Someday Angeline
- First edition cover
- Author: Louis Sachar
- Audio read by: Abigail Reno
- Language: English
- Genre: Children's novel
- Publisher: Avon Books
- Publication date: 1983
- Publication place: United States
- Media type: Print (Hardback & Paperback)
- Pages: 154 pp (first edition, paperback)
- ISBN: 0-380-83444-8 (first edition, paperback)
- OCLC: 9153974
- Followed by: Dogs Don't Tell Jokes

= Someday Angeline =

1983 children's novel by Louis Sachar

Someday Angeline is a children's novel written by American author Louis Sachar. The novel follows a girl named Angeline Persopolis who faces trouble at school because of her intelligence. It was originally released in 1983, but received a reprint in 2005 following Sachar's success with Holes.

The audiobook is narrated by Abigail Reno.

==Plot summary==
Angeline Persopolis is extremely intelligent. She knew things, especially related to ocean animals and the ocean, "before she was born," with her first word being "octopus". Even though she is only eight, she is sent to the sixth grade. She wants to be a garbage collector like her father, although he wants her to become famous and is afraid of her intelligence at times. At school, she also faces problems like being bullied by the other students and misunderstood by her teacher, Mrs. Hardlick. Her only two friends are a fifth grade teacher, Miss Turbone (also known as Mr. Bone), and class clown Gary "Goon" Boone (who later gets a book to himself).

Mr. Persopolis wants the best for his daughter, and he often pushes her too hard to achieve. When she is elected Secretary of Trash, he becomes angry and orders her to resign. The next day at school, Mrs. Hardlick does not listen to Angeline when she tries to resign, and Angeline is so frustrated that she messes up the classroom, denouncing everything as "Garbage!" Mrs. Hardlick is furious and tells Angeline to come back with a signed note from her father. For the next week, she goes to an aquarium each day, instead of going to school. Her father gets home after she does, so he does not know.

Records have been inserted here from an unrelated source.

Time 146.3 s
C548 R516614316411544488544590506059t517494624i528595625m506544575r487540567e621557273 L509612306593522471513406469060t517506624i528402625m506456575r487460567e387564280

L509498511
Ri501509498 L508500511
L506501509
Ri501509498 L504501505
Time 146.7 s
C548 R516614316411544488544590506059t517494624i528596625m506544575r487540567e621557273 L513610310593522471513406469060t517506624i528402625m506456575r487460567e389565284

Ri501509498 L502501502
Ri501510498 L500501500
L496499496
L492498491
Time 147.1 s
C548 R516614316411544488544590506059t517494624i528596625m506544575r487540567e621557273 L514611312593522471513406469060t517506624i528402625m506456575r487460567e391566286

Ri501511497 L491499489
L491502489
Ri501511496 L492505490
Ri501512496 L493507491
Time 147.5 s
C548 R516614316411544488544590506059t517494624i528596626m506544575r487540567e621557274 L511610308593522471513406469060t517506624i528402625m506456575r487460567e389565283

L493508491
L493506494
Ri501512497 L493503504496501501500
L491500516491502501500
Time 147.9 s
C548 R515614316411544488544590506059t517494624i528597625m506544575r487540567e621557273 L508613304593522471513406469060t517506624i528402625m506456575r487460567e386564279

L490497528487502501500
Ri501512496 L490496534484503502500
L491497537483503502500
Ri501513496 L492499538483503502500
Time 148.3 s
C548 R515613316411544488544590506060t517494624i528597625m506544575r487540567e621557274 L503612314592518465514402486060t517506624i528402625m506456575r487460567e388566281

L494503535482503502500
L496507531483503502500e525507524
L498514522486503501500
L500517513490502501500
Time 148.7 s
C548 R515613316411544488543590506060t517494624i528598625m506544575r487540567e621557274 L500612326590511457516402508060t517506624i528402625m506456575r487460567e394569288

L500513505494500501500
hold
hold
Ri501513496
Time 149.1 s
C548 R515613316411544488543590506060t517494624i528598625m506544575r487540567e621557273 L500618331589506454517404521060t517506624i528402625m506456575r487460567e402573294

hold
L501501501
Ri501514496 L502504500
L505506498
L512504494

When Miss Turbone finds out about this, she arranges to talk with Mr. Persopolis (it is implied that the two fall in love when they meet). They decide Angeline will be transferred to Miss Turbone's fifth grade class, and that she will return to Mrs. Hardlick's class for a day or two while the transfer is arranged. They also plan to go on a date the next evening.

However, Mrs. Hardlick succeeds in alienating Angeline one more time, and she once more runs away from school, this time to a beach, where she jumps off its pier (the better to see the fish) and nearly drowns. However, she is saved by a fisherman and later gets completely better.

== Sequel ==
A sequel to the book with Gary as the main character, Dogs Don't Tell Jokes, was released in 1991. It has most of the characters from this book in it, although Angeline is now at a different school.